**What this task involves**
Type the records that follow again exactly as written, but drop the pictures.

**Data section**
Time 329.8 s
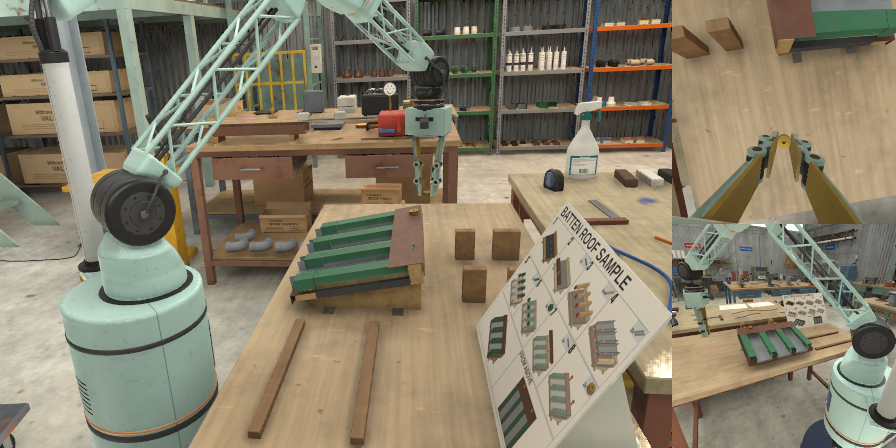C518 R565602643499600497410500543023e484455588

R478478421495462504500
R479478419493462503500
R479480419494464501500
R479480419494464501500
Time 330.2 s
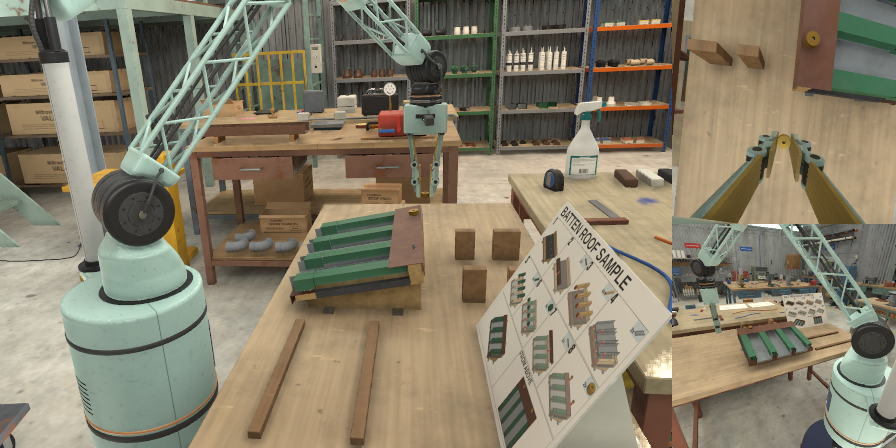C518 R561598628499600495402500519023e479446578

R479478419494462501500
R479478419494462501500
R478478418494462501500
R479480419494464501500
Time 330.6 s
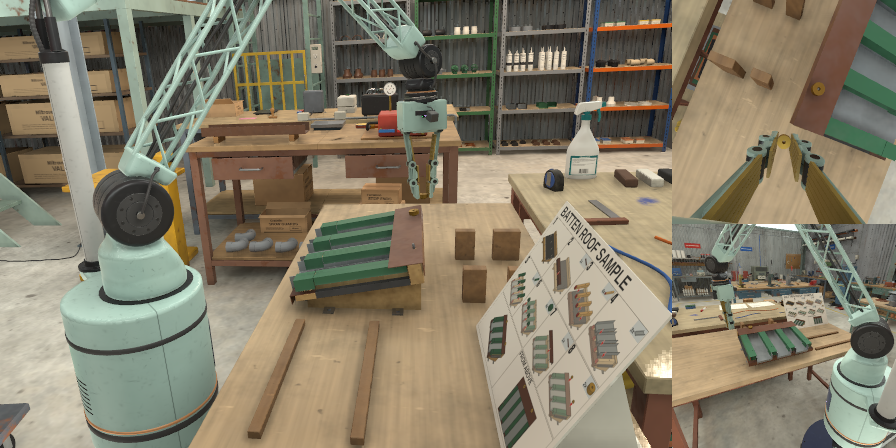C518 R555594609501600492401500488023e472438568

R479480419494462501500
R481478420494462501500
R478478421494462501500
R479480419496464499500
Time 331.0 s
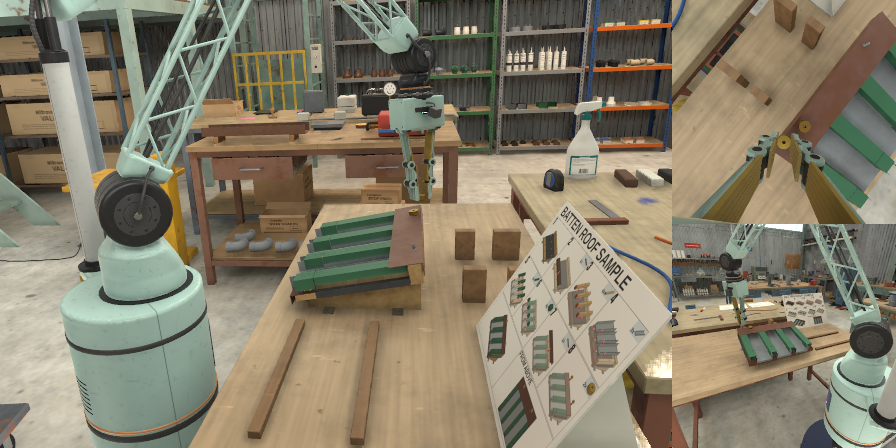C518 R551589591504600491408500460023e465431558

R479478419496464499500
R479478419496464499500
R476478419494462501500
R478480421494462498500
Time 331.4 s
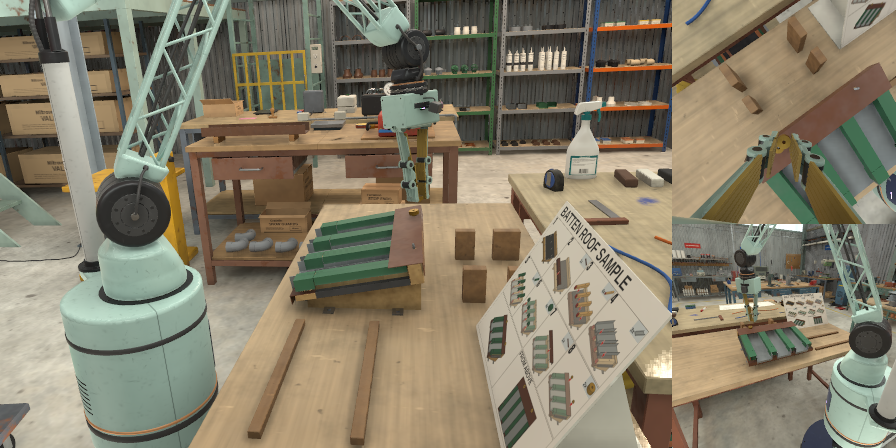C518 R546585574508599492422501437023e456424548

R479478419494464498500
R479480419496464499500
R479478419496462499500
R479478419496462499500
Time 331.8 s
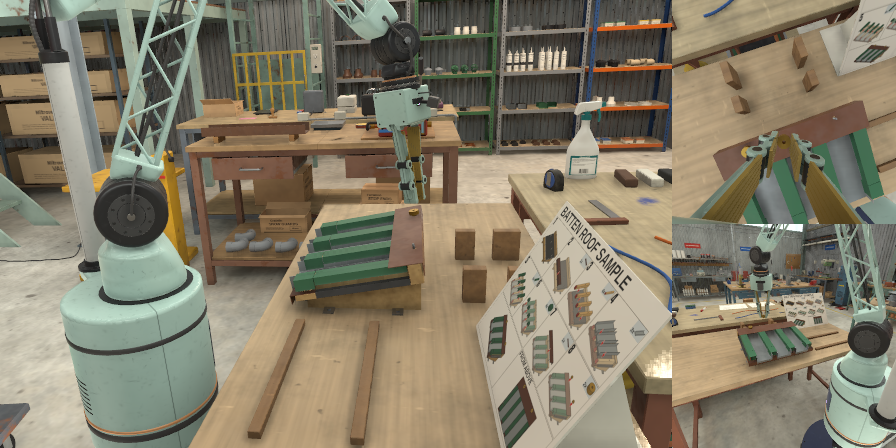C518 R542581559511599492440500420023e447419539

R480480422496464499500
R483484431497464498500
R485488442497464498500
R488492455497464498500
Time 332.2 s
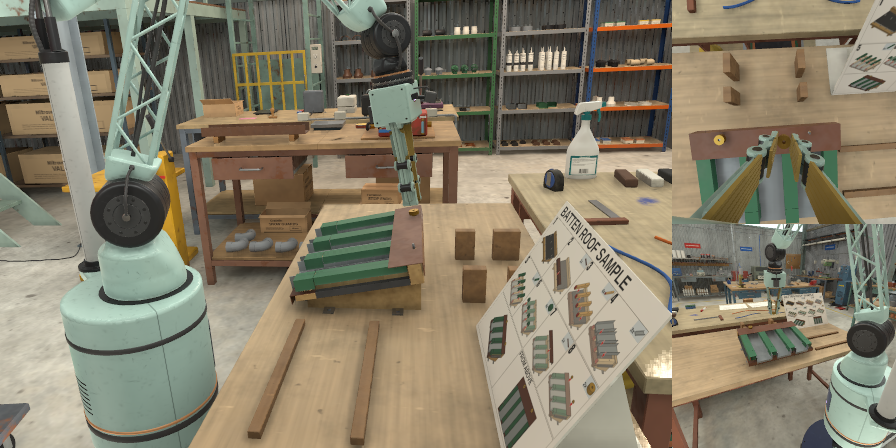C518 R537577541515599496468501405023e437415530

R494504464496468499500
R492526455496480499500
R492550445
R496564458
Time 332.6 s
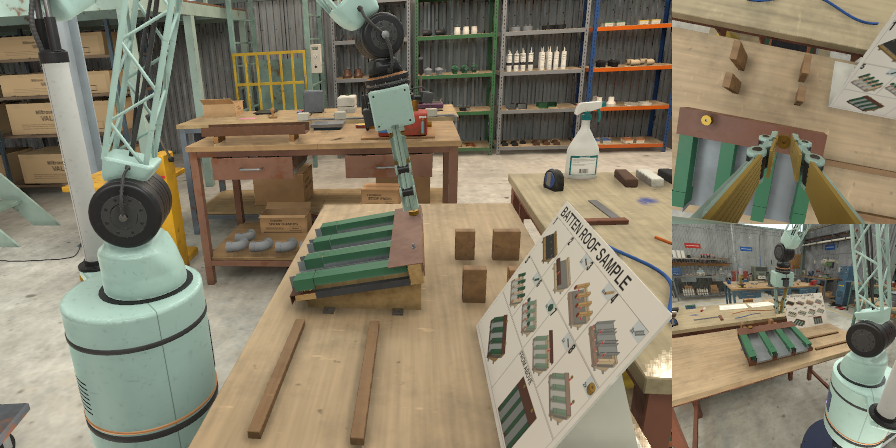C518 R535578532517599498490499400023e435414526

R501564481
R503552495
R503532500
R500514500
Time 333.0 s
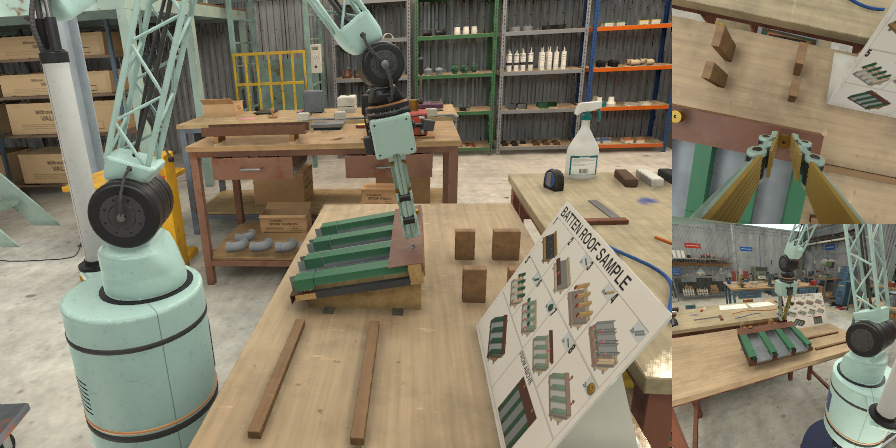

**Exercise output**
Time 329.8 s
C518 R565602643499600497410500543023e484455588

R478478421495462504500
R479478419493462503500
R479480419494464501500
R479480419494464501500
Time 330.2 s
C518 R561598628499600495402500519023e479446578

R479478419494462501500
R479478419494462501500
R478478418494462501500
R479480419494464501500
Time 330.6 s
C518 R555594609501600492401500488023e472438568

R479480419494462501500
R481478420494462501500
R478478421494462501500
R479480419496464499500
Time 331.0 s
C518 R551589591504600491408500460023e465431558

R479478419496464499500
R479478419496464499500
R476478419494462501500
R478480421494462498500
Time 331.4 s
C518 R546585574508599492422501437023e456424548

R479478419494464498500
R479480419496464499500
R479478419496462499500
R479478419496462499500
Time 331.8 s
C518 R542581559511599492440500420023e447419539

R480480422496464499500
R483484431497464498500
R485488442497464498500
R488492455497464498500
Time 332.2 s
C518 R537577541515599496468501405023e437415530

R494504464496468499500
R492526455496480499500
R492550445
R496564458
Time 332.6 s
C518 R535578532517599498490499400023e435414526

R501564481
R503552495
R503532500
R500514500
Time 333.0 s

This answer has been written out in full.